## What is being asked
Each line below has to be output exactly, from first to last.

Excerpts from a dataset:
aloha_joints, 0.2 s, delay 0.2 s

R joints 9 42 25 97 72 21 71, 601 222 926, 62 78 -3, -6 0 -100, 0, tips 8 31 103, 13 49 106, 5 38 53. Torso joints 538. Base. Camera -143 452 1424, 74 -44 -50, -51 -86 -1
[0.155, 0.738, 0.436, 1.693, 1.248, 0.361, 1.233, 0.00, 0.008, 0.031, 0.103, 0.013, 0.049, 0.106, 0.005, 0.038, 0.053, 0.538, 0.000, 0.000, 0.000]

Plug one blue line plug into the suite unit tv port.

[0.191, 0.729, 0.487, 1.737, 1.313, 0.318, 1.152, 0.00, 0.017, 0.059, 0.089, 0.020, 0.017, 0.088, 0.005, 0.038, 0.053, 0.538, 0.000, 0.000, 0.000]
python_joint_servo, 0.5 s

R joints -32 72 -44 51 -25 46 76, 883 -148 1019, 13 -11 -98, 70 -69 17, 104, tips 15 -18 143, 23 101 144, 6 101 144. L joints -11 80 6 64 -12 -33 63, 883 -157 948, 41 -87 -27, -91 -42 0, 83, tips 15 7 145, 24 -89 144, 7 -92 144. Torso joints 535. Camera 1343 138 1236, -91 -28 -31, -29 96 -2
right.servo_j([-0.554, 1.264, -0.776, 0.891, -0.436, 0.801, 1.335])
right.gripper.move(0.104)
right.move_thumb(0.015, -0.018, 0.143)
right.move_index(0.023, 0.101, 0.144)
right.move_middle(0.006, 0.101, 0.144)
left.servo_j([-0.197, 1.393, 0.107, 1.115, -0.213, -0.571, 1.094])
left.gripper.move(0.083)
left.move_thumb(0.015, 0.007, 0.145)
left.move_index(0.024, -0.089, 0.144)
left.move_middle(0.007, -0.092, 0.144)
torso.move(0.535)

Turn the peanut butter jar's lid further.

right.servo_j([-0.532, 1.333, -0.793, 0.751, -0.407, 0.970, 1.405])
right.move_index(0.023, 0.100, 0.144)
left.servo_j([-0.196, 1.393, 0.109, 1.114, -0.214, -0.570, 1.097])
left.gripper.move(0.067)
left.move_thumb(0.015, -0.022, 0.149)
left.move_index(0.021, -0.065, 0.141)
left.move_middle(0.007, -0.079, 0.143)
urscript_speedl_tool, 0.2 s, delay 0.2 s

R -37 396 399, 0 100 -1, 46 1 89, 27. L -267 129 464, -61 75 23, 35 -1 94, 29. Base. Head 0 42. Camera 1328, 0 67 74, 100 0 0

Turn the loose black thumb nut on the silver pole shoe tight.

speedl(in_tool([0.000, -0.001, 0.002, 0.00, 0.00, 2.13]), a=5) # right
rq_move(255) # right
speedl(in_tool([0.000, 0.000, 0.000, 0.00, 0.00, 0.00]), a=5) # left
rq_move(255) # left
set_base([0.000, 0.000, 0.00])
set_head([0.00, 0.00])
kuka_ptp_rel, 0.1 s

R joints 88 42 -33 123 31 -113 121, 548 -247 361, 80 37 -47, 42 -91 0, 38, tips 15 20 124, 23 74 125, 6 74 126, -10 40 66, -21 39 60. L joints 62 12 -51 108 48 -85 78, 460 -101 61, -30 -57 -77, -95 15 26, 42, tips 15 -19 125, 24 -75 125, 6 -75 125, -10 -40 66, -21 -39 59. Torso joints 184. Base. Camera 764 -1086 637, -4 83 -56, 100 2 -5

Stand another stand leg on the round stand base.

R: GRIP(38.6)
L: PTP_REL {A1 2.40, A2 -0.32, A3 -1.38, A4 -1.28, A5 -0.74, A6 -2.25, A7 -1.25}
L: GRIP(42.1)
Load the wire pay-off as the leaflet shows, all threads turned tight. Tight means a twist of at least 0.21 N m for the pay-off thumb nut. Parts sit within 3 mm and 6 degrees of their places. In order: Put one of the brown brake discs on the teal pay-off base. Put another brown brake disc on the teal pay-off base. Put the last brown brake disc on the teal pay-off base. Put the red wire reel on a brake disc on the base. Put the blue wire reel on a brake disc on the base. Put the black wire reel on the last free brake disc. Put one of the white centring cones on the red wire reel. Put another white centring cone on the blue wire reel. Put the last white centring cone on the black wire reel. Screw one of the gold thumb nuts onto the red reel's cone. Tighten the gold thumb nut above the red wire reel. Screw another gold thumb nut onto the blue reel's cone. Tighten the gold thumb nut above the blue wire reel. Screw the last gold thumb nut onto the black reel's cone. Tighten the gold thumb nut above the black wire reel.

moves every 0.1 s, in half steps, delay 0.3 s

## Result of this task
aloha_joints, 0.2 s, delay 0.2 s

R joints 9 42 25 97 72 21 71, 601 222 926, 62 78 -3, -6 0 -100, 0, tips 8 31 103, 13 49 106, 5 38 53. Torso joints 538. Base. Camera -143 452 1424, 74 -44 -50, -51 -86 -1
[0.155, 0.738, 0.436, 1.693, 1.248, 0.361, 1.233, 0.00, 0.008, 0.031, 0.103, 0.013, 0.049, 0.106, 0.005, 0.038, 0.053, 0.538, 0.000, 0.000, 0.000]

Plug one blue line plug into the suite unit tv port.

[0.191, 0.729, 0.487, 1.737, 1.313, 0.318, 1.152, 0.00, 0.017, 0.059, 0.089, 0.020, 0.017, 0.088, 0.005, 0.038, 0.053, 0.538, 0.000, 0.000, 0.000]
python_joint_servo, 0.5 s

R joints -32 72 -44 51 -25 46 76, 883 -148 1019, 13 -11 -98, 70 -69 17, 104, tips 15 -18 143, 23 101 144, 6 101 144. L joints -11 80 6 64 -12 -33 63, 883 -157 948, 41 -87 -27, -91 -42 0, 83, tips 15 7 145, 24 -89 144, 7 -92 144. Torso joints 535. Camera 1343 138 1236, -91 -28 -31, -29 96 -2
right.servo_j([-0.554, 1.264, -0.776, 0.891, -0.436, 0.801, 1.335])
right.gripper.move(0.104)
right.move_thumb(0.015, -0.018, 0.143)
right.move_index(0.023, 0.101, 0.144)
right.move_middle(0.006, 0.101, 0.144)
left.servo_j([-0.197, 1.393, 0.107, 1.115, -0.213, -0.571, 1.094])
left.gripper.move(0.083)
left.move_thumb(0.015, 0.007, 0.145)
left.move_index(0.024, -0.089, 0.144)
left.move_middle(0.007, -0.092, 0.144)
torso.move(0.535)

Turn the peanut butter jar's lid further.

right.servo_j([-0.532, 1.333, -0.793, 0.751, -0.407, 0.970, 1.405])
right.move_index(0.023, 0.100, 0.144)
left.servo_j([-0.196, 1.393, 0.109, 1.114, -0.214, -0.570, 1.097])
left.gripper.move(0.067)
left.move_thumb(0.015, -0.022, 0.149)
left.move_index(0.021, -0.065, 0.141)
left.move_middle(0.007, -0.079, 0.143)
urscript_speedl_tool, 0.2 s, delay 0.2 s

R -37 396 399, 0 100 -1, 46 1 89, 27. L -267 129 464, -61 75 23, 35 -1 94, 29. Base. Head 0 42. Camera 1328, 0 67 74, 100 0 0

Turn the loose black thumb nut on the silver pole shoe tight.

speedl(in_tool([0.000, -0.001, 0.002, 0.00, 0.00, 2.13]), a=5) # right
rq_move(255) # right
speedl(in_tool([0.000, 0.000, 0.000, 0.00, 0.00, 0.00]), a=5) # left
rq_move(255) # left
set_base([0.000, 0.000, 0.00])
set_head([0.00, 0.00])
kuka_ptp_rel, 0.1 s

R joints 88 42 -33 123 31 -113 121, 548 -247 361, 80 37 -47, 42 -91 0, 38, tips 15 20 124, 23 74 125, 6 74 126, -10 40 66, -21 39 60. L joints 62 12 -51 108 48 -85 78, 460 -101 61, -30 -57 -77, -95 15 26, 42, tips 15 -19 125, 24 -75 125, 6 -75 125, -10 -40 66, -21 -39 59. Torso joints 184. Base. Camera 764 -1086 637, -4 83 -56, 100 2 -5

Stand another stand leg on the round stand base.

R: GRIP(38.6)
L: PTP_REL {A1 2.40, A2 -0.32, A3 -1.38, A4 -1.28, A5 -0.74, A6 -2.25, A7 -1.25}
L: GRIP(42.1)
Load the wire pay-off as the leaflet shows, all threads turned tight. Tight means a twist of at least 0.21 N m for the pay-off thumb nut. Parts sit within 3 mm and 6 degrees of their places. In order: Put one of the brown brake discs on the teal pay-off base. Put another brown brake disc on the teal pay-off base. Put the last brown brake disc on the teal pay-off base. Put the red wire reel on a brake disc on the base. Put the blue wire reel on a brake disc on the base. Put the black wire reel on the last free brake disc. Put one of the white centring cones on the red wire reel. Put another white centring cone on the blue wire reel. Put the last white centring cone on the black wire reel. Screw one of the gold thumb nuts onto the red reel's cone. Tighten the gold thumb nut above the red wire reel. Screw another gold thumb nut onto the blue reel's cone. Tighten the gold thumb nut above the blue wire reel. Screw the last gold thumb nut onto the black reel's cone. Tighten the gold thumb nut above the black wire reel.

moves every 0.1 s, in half steps, delay 0.3 s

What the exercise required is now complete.